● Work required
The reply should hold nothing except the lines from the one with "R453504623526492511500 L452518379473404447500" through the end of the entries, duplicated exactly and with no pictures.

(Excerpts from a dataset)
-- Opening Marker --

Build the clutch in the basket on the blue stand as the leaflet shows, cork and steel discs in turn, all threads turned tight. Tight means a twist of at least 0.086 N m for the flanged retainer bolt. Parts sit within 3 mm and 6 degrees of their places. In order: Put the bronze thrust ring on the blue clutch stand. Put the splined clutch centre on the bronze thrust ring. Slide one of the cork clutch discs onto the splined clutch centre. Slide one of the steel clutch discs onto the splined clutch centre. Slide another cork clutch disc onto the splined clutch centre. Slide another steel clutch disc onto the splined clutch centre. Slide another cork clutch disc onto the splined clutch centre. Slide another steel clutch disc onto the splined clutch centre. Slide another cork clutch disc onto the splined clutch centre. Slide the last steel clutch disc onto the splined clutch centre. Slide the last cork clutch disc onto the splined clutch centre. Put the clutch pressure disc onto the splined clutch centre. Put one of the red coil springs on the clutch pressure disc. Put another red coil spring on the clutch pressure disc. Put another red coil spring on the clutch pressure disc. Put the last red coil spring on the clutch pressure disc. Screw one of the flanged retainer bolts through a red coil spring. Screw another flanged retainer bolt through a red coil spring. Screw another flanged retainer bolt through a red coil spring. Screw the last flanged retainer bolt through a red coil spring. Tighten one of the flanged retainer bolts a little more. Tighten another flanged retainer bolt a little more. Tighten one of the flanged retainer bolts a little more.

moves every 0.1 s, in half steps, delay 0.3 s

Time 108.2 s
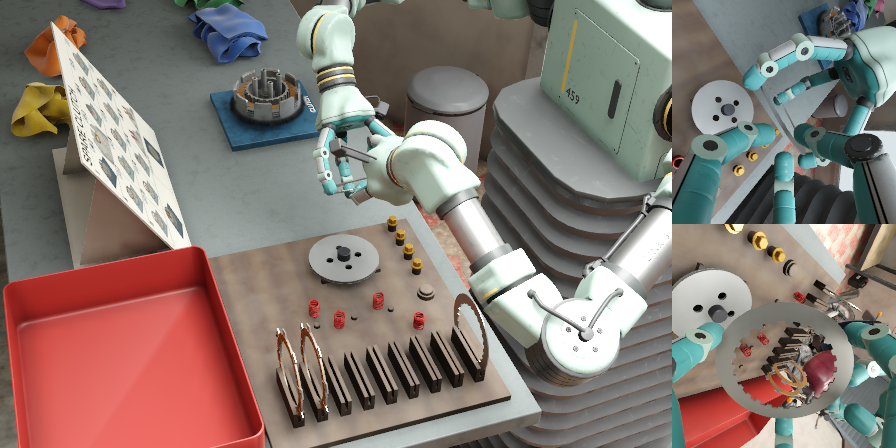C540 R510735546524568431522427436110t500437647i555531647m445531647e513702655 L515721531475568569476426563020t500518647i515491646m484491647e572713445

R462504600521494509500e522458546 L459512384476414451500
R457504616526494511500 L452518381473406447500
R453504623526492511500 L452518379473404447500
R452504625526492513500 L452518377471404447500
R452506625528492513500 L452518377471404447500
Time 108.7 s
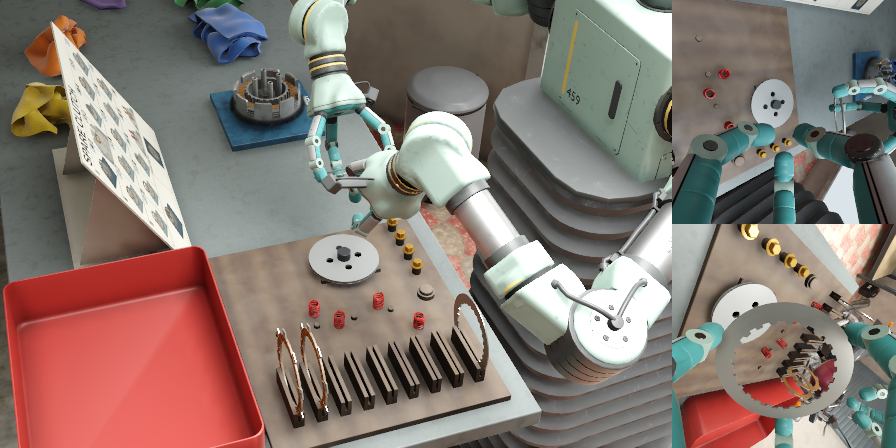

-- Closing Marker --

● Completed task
R453504623526492511500 L452518379473404447500
R452504625526492513500 L452518377471404447500
R452506625528492513500 L452518377471404447500
Time 108.7 s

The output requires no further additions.